As we saw so far, playing video games can help you improve various aspects of your cognitive performance. You will generally get these benefits whether you’re actively trying to or not, so if you want to just keep playing and reaping the rewards, that’s perfectly fine; one of the greatest advantages of video games is that they allow you to improve passively, while having fun.

However, if you want to actively try and get the most out of playing, then you need to keep in mind the 80/20 rule, meaning that in general, you should expect 80% of the benefits from playing video games to come from 20% of the play time. Therefore, if you’re playing with the goal of improving your cognitive performance, you should invest your time wisely, and remember that playing past a certain point will get you diminishing returns on your efforts. To circumvent this, you can diversify the type of games that you play, which will also help you improve different cognitive abilities.


Testing whether games help you improve

If you want to test whether video games are actually improving your abilities, you can try to do this by assessing your performance on tasks which require similar skills to those in the game. For example, let’s say you want to measure whether playing a new action game will improve your reaction time. Before you start playing for the first time, take a few online tests of reaction time, and record your performance on each of them. Then, after playing the game for some time, retake these tests, and compare your performance now to what you got when you took the baseline measurements.

Try to keep the testing conditions as similar as possible between the trials, in terms of the device you take them on, the time of the day, etc. This will make your experiment more reliable, by allowing you to control for some variables which might affect the results.

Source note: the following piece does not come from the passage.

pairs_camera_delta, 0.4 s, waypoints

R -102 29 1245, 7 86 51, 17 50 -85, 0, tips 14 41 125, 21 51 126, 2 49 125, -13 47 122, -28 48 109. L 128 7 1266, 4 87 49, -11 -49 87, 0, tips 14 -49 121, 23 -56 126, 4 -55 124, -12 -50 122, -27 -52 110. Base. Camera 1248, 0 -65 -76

However, keep in mind that it’s difficult to know for sure whether you’ve improved, since there are other factors which might also affect the results, such as the fact that you’ve already taken these tests before. In addition, if you play video games regularly, it’s possible that gaming already improved your cognitive abilities, and that playing new games is mostly keeping you at a high-but-consistent level of performance.

Overall, self-experimentation can be an interesting way to measure whether playing video games is helping you improve your cognitive abilities. Just keep in mind that this form of experimentation has some limitations, so the results might not always be clear-cut.


Summary and conclusions

  • Research shows that playing video games improves various cognitive abilities, such as reaction time, mental flexibility, spatial memory, attentional capacity, and visual processing.
  • In addition, playing video games has emotional and social benefits, such as reducing stress levels, increasing self-esteem, and encouraging cooperative behavior.
  • The benefits of playing video games can often continue to last in the long-term, even after you’ve stopped playing the game.
  • Brain-training games, which are designed specifically for to improve cognitive performance, appear to be beneficial in some cases. However, they are often overhyped by the companies that sell them, and their benefits are sometimes no greater than those associated with playing regular video games.
  • One of the greatest advantages of playing video games is that they allow you to improve passively, while having fun. However, if you want to actively try and get the most from playing, try to diversify the types of games that you play, and remember that past a certain point of playing, you will get diminishing returns on your efforts.